Ah really @Sitin ? Are you able to provide any info for this, specifically specifying an info.plist in an iOS build - it would save me a ton of time building manually!
Sorry if my words have confused you, @czarop. I meant to say that MacOS options are there, but they are not well documented yet. There is just a link to a struct containing bundle settings (0.6 docs).
The ability to specify Info.plist for iOS (similar to what exists for MacOS) would be greatly appreciated and unblock many capabilities.
In case you haven't seen it, since the v0.7.0-alpha0 it is possible to define in Dioxus.toml
[application]
android_manifest = "./AndroidManifest.xml"
with a custom AndroidManifest.xml in your directory.

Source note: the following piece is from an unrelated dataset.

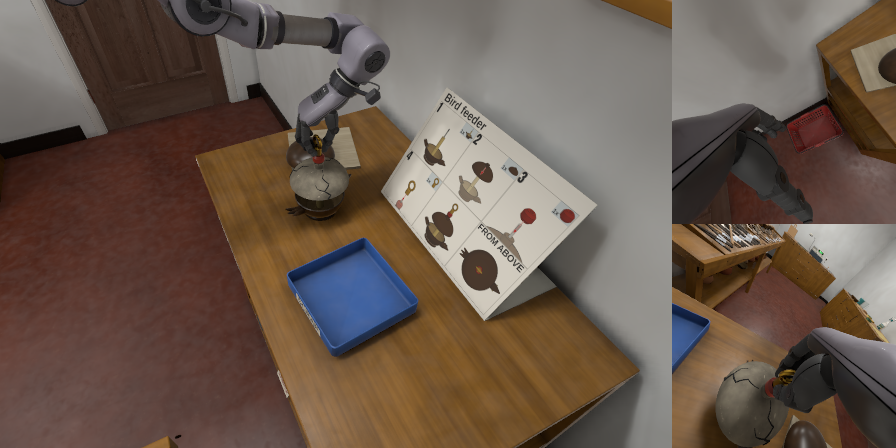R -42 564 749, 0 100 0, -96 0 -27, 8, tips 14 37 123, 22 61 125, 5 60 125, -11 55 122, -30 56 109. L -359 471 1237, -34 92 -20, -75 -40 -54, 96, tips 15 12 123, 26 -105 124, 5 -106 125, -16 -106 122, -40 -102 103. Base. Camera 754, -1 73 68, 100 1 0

For example (based on AndroidManifest.xml.hbs present in this repo, I don't recommend modifying anything but the permissions):
<?xml version="1.0" encoding="utf-8" ?>
<manifest xmlns:android="http://schemas.android.com/apk/res/android">
<uses-permission android:name="android.permission.INTERNET" />
<uses-permission android:name="android.permission.ACCESS_COARSE_LOCATION" />
<uses-permission android:name="android.permission.ACCESS_FINE_LOCATION" />
<application
android:hasCode="true"
android:supportsRtl="true"
android:icon="@mipmap/ic_launcher"
android:extractNativeLibs="true"
android:allowNativeHeapPointerTagging="false"
android:label="@string/app_name"
android:theme="@style/AppTheme"
android:networkSecurityConfig="@xml/network_security_config"
>
<activity
android:configChanges="orientation|screenLayout|screenSize|keyboardHidden"
android:exported="true"
android:label="@string/app_name"
android:name="dev.dioxus.main.MainActivity"
>
<meta-data
android:name="android.app.lib_name"
android:value="dioxusmain"
/>
<meta-data
android:name="android.app.func_name"
android:value="ANativeActivity_onCreate"
/>
<intent-filter>
<action android:name="android.intent.action.MAIN" />
<category android:name="android.intent.category.LAUNCHER" />
</intent-filter>
</activity>
</application>
</manifest>
And if you need to access https based apis on javascript (geolocation for examples), I fixed this issue in my PR #4428.